Yacine Jernite, a machine-learning researcher at Hugging Face, a company that provides tools and data to AI developers, characterized the consent crisis as a natural response to the AI industry’s aggressive data-gathering practices.
“Unsurprisingly, we’re seeing blowback from data creators after the text, images and videos they’ve shared online are used to develop commercial systems that sometimes directly threaten their livelihoods,” he said.
But he cautioned that if all AI training data needed to be obtained through licensing deals, it would exclude “researchers and civil society from participating in the governance of the technology.”
Stella Biderman, the executive director of EleutherAI, a nonprofit AI research organization, echoed those fears.

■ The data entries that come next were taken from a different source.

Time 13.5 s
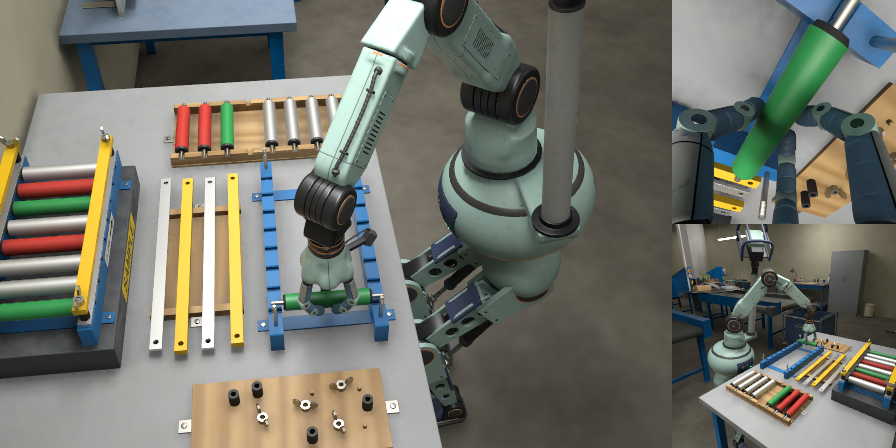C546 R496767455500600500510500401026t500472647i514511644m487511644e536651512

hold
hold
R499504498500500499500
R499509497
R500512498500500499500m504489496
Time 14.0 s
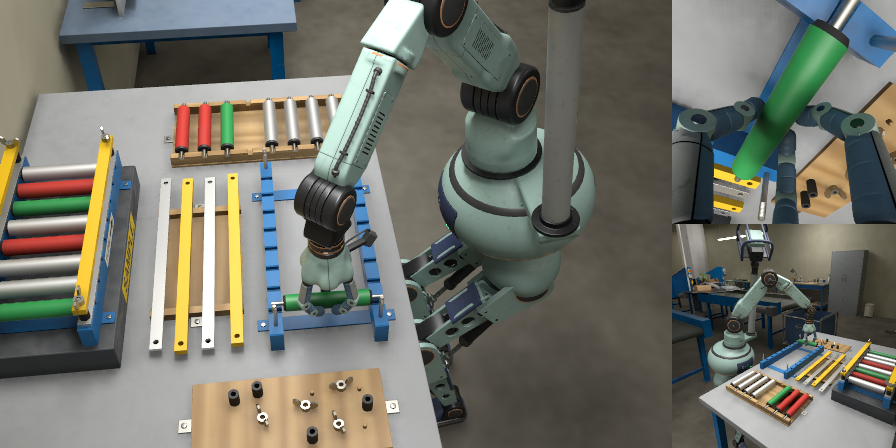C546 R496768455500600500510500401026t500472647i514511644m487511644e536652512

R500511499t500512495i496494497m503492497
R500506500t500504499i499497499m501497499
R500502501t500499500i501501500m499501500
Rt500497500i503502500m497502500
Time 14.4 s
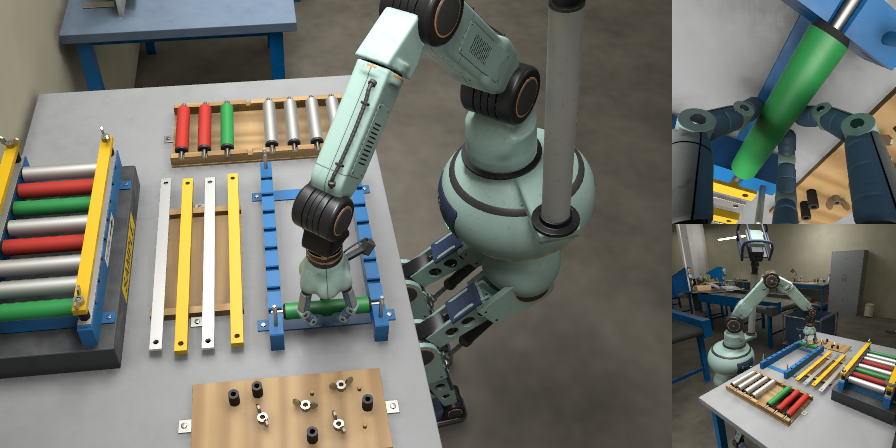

”Major tech companies already have all of the data,” she said. “Changing the license on the data doesn’t retroactively revoke that permission, and the primary impact is on later-arriving actors, who are typically either smaller startups or researchers.”
AI companies have claimed that their use of public web data is legally protected under fair use. But gathering new data has gotten trickier. Some AI executives I’ve spoken to worry about hitting the “data wall” — their term for the point at which all of the training data on the public internet has been exhausted, and the rest has been hidden behind paywalls, blocked by robots.txt or locked up in exclusive deals.

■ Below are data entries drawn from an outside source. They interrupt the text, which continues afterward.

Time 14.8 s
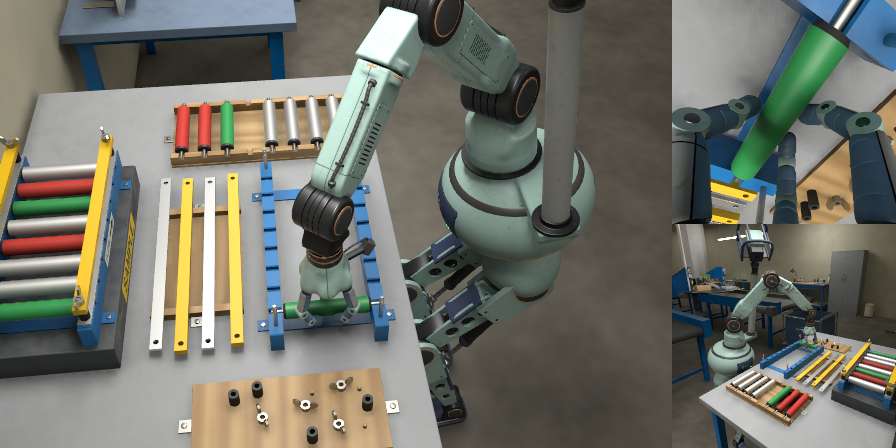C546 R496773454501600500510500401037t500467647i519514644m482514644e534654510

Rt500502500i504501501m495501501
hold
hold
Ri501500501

Some companies believe they can scale the data wall by using synthetic data — that is, data that is itself generated by AI systems — to train their models. But many researchers doubt that today’s AI systems are capable of generating enough high-quality synthetic data to replace the human-created data they’re losing.
Another challenge is that while publishers can try to stop AI companies from scraping their data by placing restrictions in their robots.txt files, those requests aren’t legally binding, and compliance is voluntary. (Think of it like a “no trespassing” sign for data, but one without the force of law.)

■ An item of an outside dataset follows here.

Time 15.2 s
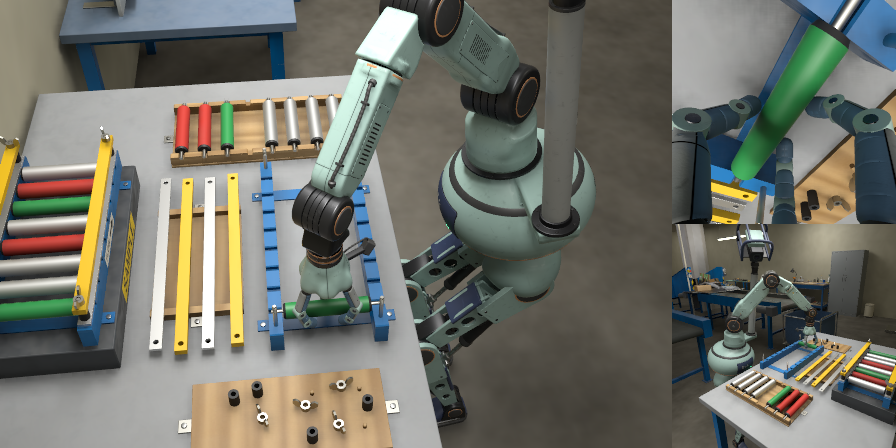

Major search engines honor these opt-out requests, and several leading AI companies, including OpenAI and Anthropic, have said publicly that they do, too. But other companies, including the AI-powered search engine Perplexity, have been accused of ignoring them. Perplexity’s CEO, Aravind Srinivas, said that the company respects publishers’ data restrictions. He added that while the company once worked with third-party web crawlers that did not always follow the Robots Exclusion Protocol, it had “made adjustments with our providers to ensure that they follow robots.txt when crawling on Perplexity’s behalf.”
Longpre said that one of the big takeaways from the study is that we need new tools to give website owners more precise ways to control the use of their data. Some sites might object to AI giants using their data to train chatbots for a profit but might be willing to let a nonprofit or educational institution use the same data, he said. Right now, there’s no good way for them to distinguish between those uses, or block one while allowing the other.
But there’s also a lesson here for big AI companies, who have treated the internet as an all-you-can-eat data buffet for years, without giving the owners of that data much of value in return. Eventually, if you take advantage of the web, the web will start shutting its doors.